Волшебный человек взял веточку у Оптимиста, махнул ею – стена дома сомкнулась.
– Я затрудняюсь, молодые люди, – сказал он. – Вот что: у меня есть заместитель по оргвопросам, я попрошу его побеседовать с вами, он дока в этих делах. Потом мы решим, – и Волшебный человек исчез.
А Пессимист и Оптимист опять заспорили.
– Ты кретин, – сказал Пессимист.
– Нет, это ты кретин, – ответил Оптимист.
– Ты – восторженный конь!
– Подонок!
– Сейчас я тебя буду бить!
Тут они стали драться. Прибежали люди, разняли их.
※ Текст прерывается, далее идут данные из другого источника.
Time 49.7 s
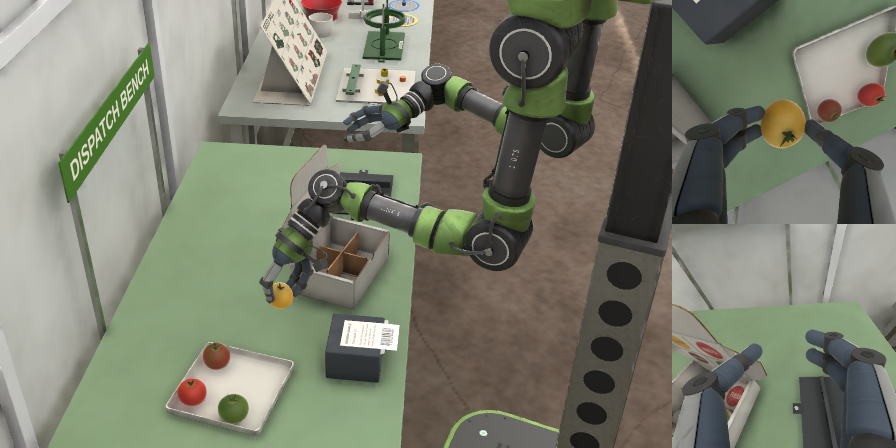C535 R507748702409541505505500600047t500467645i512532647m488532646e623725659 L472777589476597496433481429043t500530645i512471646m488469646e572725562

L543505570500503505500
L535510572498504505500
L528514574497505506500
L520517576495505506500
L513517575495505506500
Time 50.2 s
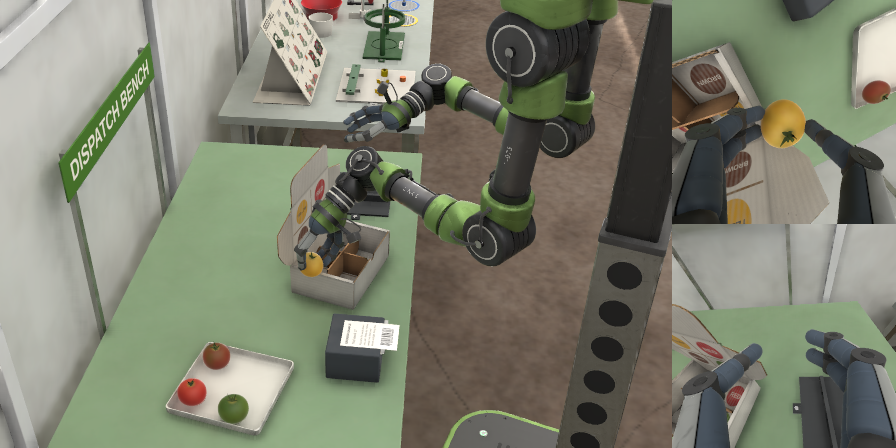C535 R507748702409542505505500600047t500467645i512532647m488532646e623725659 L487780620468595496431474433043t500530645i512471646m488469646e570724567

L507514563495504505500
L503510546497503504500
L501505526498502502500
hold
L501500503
Пришел милиционер.
– В чем дело, граждане?
Оптимист показал на Пессимиста.
– Вот этот тип исказил картину жизни!
– Нет, это ты исказил!
– Нет, ты!
– Нет, ты!
Милиционер видит, что так они ни до чего не договорятся, хотел их взять с собой, но тут подскочил Некто, хромой и бойкий, и сказал, что он разберется.
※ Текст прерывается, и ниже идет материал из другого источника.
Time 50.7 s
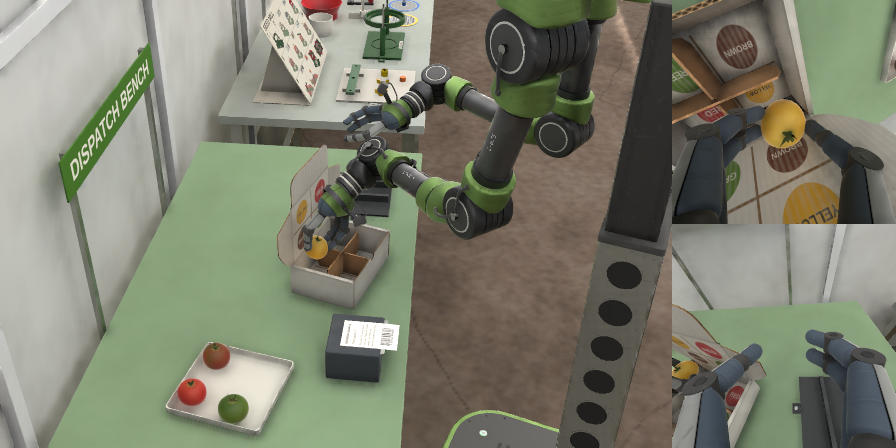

Пришли в какое-то помещение.
Пессимист струсил, Оптимист – тоже: им не понравилось помещение.
– Посидите здесь пока, никуда не уходите, – сказал Некто, а сам ушел.
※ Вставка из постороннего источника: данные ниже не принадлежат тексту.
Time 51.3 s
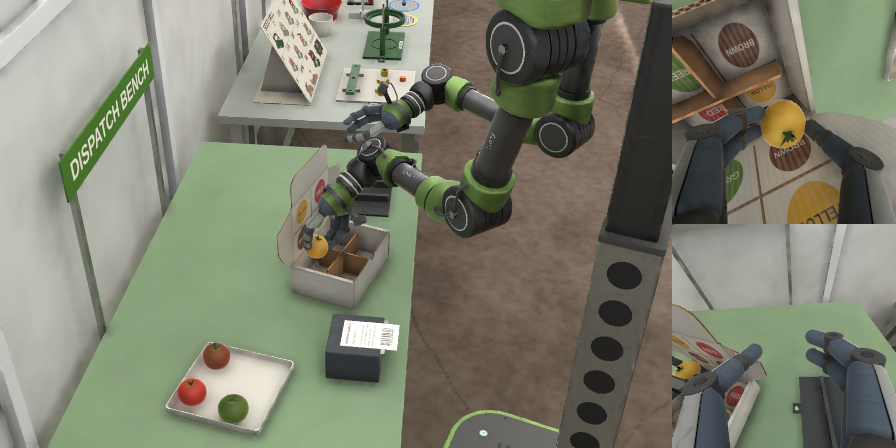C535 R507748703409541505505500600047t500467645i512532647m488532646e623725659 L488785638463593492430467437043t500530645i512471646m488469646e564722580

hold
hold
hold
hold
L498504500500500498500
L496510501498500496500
– Давай заключим пока мир, – предложил Пессимист.
– Давай, – согласился Оптимист.
– Что делать?
– Не знаю.
– Эх, ту бы волшебную веточку сюда! – вздохнул Пессимист.
– У меня есть один листочек от нее, – сказал Оптимист. – Когда старик дал мне веточку, я незаметно сорвал один.
– Давай его сюда, – взревел Пессимист.
– Ишь ты какой!
– Давай так: кого первого вызовут, тот возьмет с собой листок, – предложил Пессимист. – Нужно, чтобы нас там поняли. Без листочка не поймут. Давай?
– Давай, – согласился Оптимист. Он был великодушный малый.
Первого вызвали Пессимиста.
Оптимист незаметно сунул ему листок от волшебной веточки.
Едва только Пессимист ступил на порог кабинета, как в кабинете все помрачнело и Некто в один миг из доброго, расторопного превратился в какого-то свирепого Малюту Скуратова, нервного и внимательного.